Dostkari: The India-Pakistan Design Workshop
Dastkari Haat Samiti, New Delhi

India and Pakistan:  Two countries with a shared history and heritage would have a lot in common in its crafts. Yet, fifty years is a long time for each country to form its own new identity. In DOSTKARI, the India-Pakistan design workshop, the effort was to find this commonality.

It was pre-decided that for every chosen craft from Pakistan, there would be a matching craft from India. . Wood, leather, hand painting, ajrak, block-printing, and embroidery were adequately represented from both sides. It had been decided that there would be no competition.  Instead, an artisan from each side was put together to work on a product.


Having chosen friendship as the underlying theme, one had to come up with product ideas that can be made by two artisans with the span of two weeks. Ideas that were tossed around include

  • Children’s products, as they are the future
  • Games, as they represent a friendly competition,
  • Lamps, as they spread light.

All these still did not amount to a collection. One had to work further, to form a distinct design concept. That could happen only after the artisans arrived and their products and skills were analysed.

The designers worked upon a collection after an initial exploratory stage. This is the stage when products were presented by artisans from both the nations. Making-skills were assessed, techniques were compared and product ideas were discussed threadbare to put together a collection in 2 weeks.

Ajrak, a process that is practised on both sides of the border was chosen as the anchoring element.   Ajrak, interestingly is also printed on both sides of the fabric. It made sense to use this idea.
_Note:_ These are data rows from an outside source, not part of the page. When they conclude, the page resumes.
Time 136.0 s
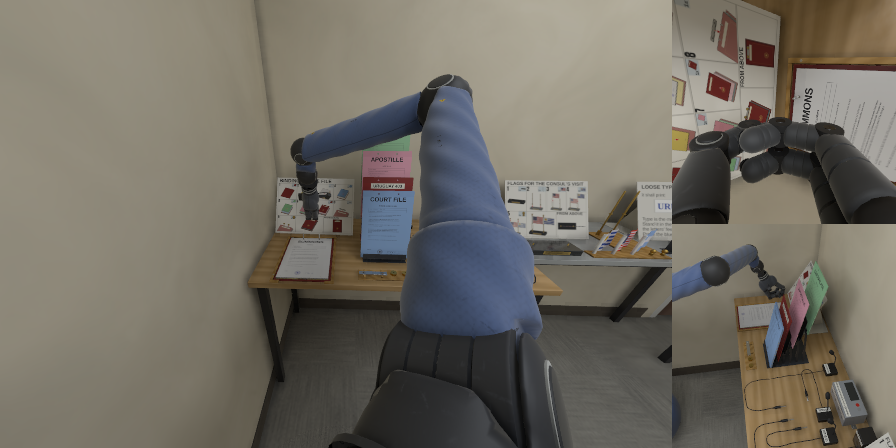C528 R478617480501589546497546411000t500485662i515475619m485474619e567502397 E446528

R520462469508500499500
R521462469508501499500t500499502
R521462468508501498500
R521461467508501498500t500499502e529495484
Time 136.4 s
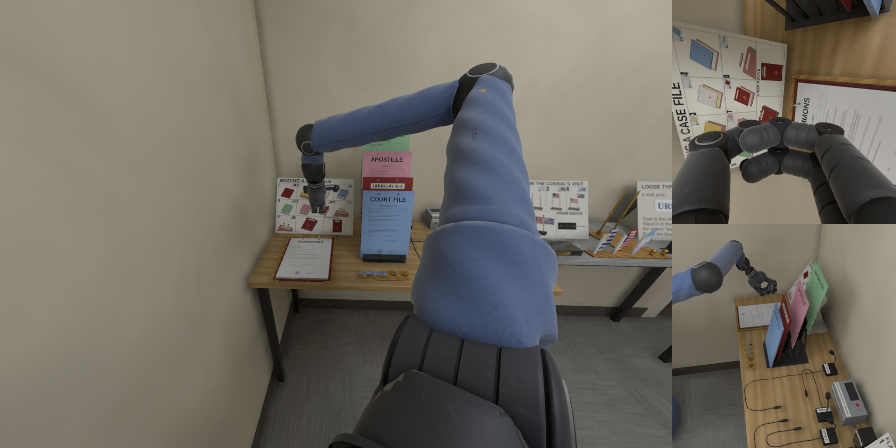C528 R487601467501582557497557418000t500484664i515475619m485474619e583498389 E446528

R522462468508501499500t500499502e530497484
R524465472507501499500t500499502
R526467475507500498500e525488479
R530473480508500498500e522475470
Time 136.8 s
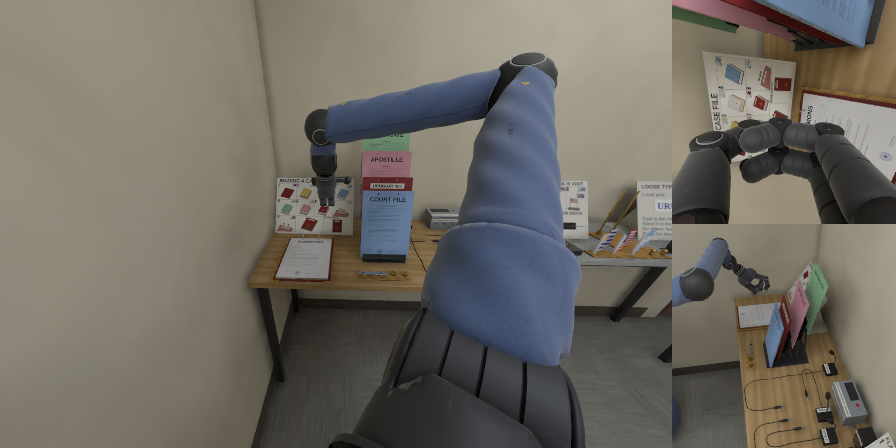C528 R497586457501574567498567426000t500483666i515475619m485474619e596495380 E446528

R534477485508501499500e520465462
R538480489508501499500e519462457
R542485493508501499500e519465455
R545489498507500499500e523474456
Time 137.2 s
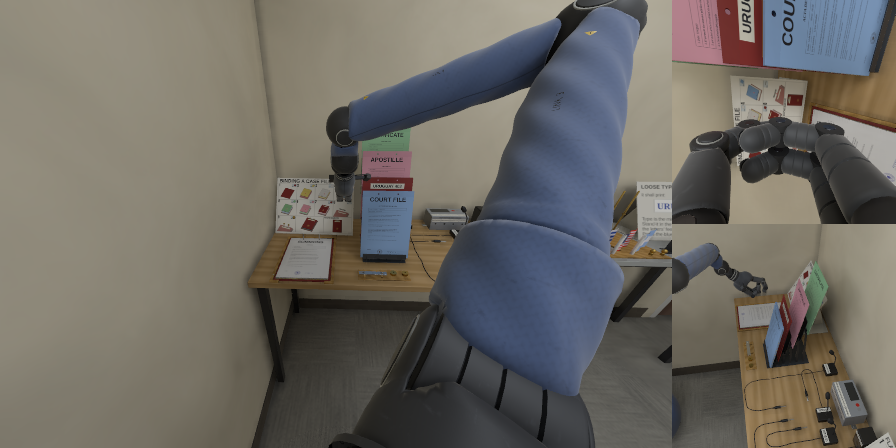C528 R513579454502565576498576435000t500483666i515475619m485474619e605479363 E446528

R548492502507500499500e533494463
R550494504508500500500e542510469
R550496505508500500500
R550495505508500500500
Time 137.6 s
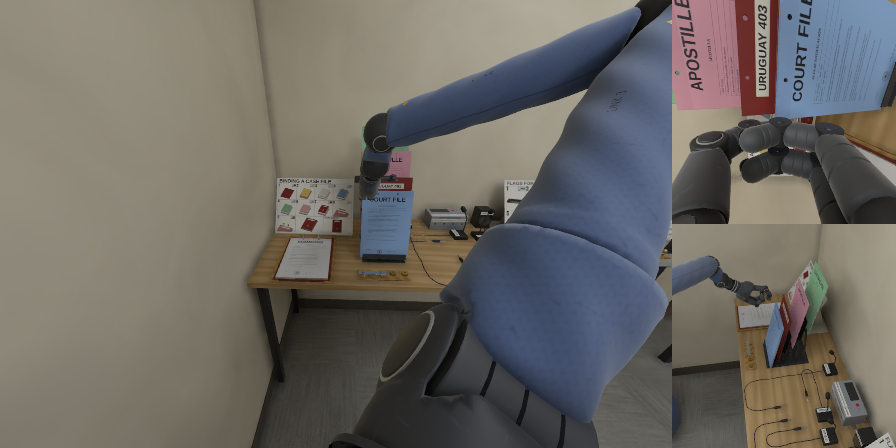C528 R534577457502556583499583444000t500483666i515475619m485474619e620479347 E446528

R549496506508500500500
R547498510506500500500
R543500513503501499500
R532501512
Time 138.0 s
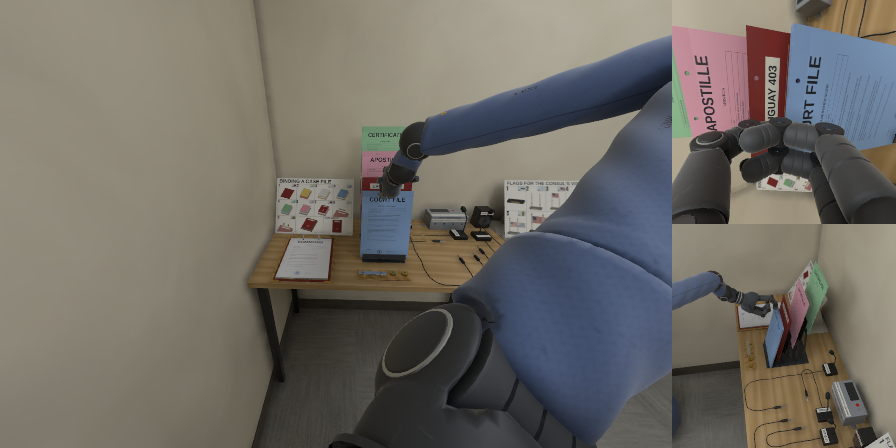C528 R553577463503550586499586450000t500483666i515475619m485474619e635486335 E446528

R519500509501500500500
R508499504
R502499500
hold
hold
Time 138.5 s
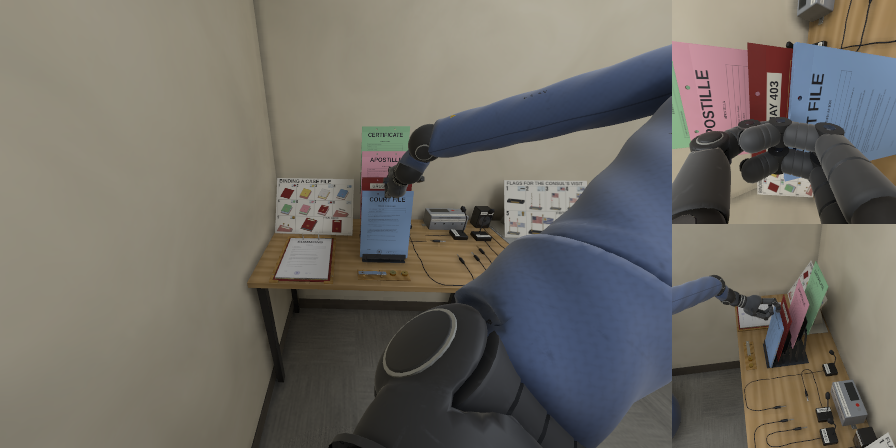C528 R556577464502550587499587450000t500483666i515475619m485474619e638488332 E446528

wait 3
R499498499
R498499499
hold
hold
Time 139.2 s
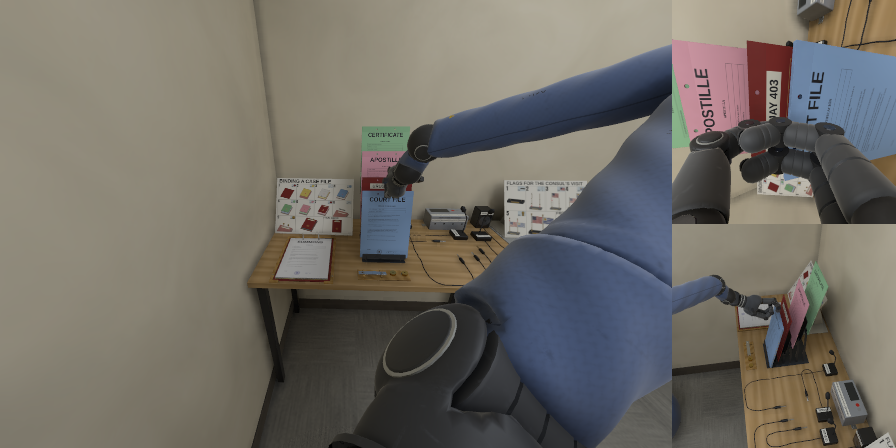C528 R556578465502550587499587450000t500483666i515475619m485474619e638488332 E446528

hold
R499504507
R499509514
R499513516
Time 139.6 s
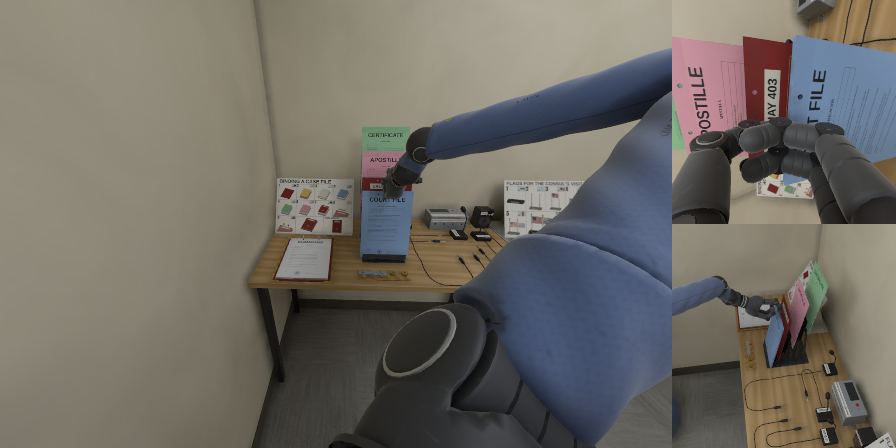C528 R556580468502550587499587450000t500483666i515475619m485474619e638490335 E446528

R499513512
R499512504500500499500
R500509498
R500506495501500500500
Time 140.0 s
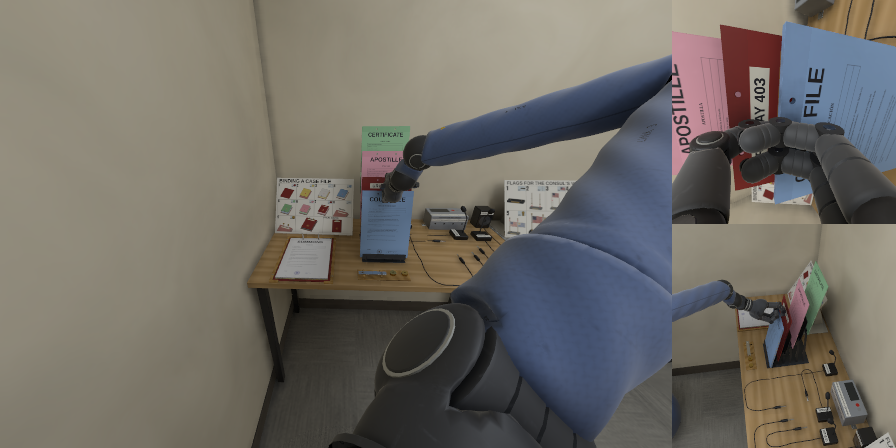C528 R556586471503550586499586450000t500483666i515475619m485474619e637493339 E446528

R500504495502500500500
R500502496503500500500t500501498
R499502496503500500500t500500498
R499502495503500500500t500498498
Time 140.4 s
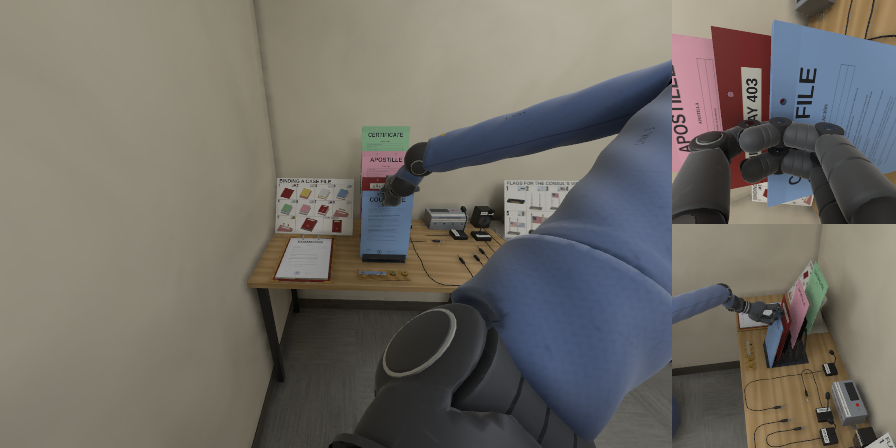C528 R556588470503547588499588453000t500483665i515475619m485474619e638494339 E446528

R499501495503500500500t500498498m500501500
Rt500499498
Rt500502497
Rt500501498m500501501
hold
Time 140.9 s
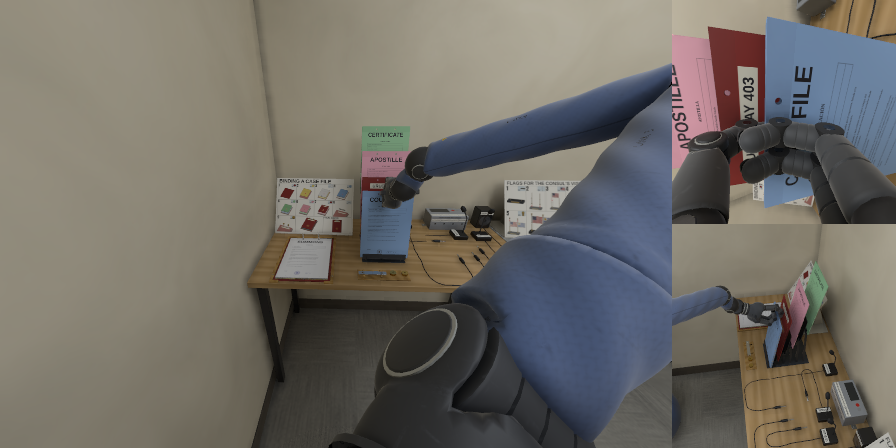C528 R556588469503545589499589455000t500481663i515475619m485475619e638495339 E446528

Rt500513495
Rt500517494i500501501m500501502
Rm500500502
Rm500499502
Ajrak is still practised in Pakistan, the traditional way. In India, it has undergone changes to suit the emerging markets. New products have evolved, techniques have been honed. Putting together artisans of both countries to make space dividers, seemed like an exciting idea.


Space dividers were designed to form a backdrop for the setting. Colours from ajrak were chosen to form a palette that would influence the colours in other products as well.

One it was decided that there would be tall backdrop of Ajrak screens, the other products started falling in line. An entire range of interior products idea emerged. Interior products that contribute to a friendly, bi-lateral environment was chosen. Products include cushion covers and bolsters, mirror frames and photo frames for the walls, board games in fabric and wood for a friendly exchange, lamps on the wall, floor and side tables to lighten up the atmosphere. Decorative chimes were also included to complete the picture.


Each product had to represent two skills, making them really unique. Mughal motifs and grids were used wherever possible as the language of the pattern, since Mughal legacy is common to both the countries. The result is a collection of products that are both unique in its appearance as well as a representation of the skills of both India and Pakistan.


If the lamp base of the Chinar lamp was made by the Indian wood craftsman from Pilakhuwa, the shade was painted on camel skin by the Pakistani artisan.  Likewise, each product is a blend of two parts, one part made by an Indian artisan and another by the Pakistani counterpart.

The collection is a result of this unique blending of skills by design. . Thus a *dosti ka mahol* was created. DOSTKARI has been established.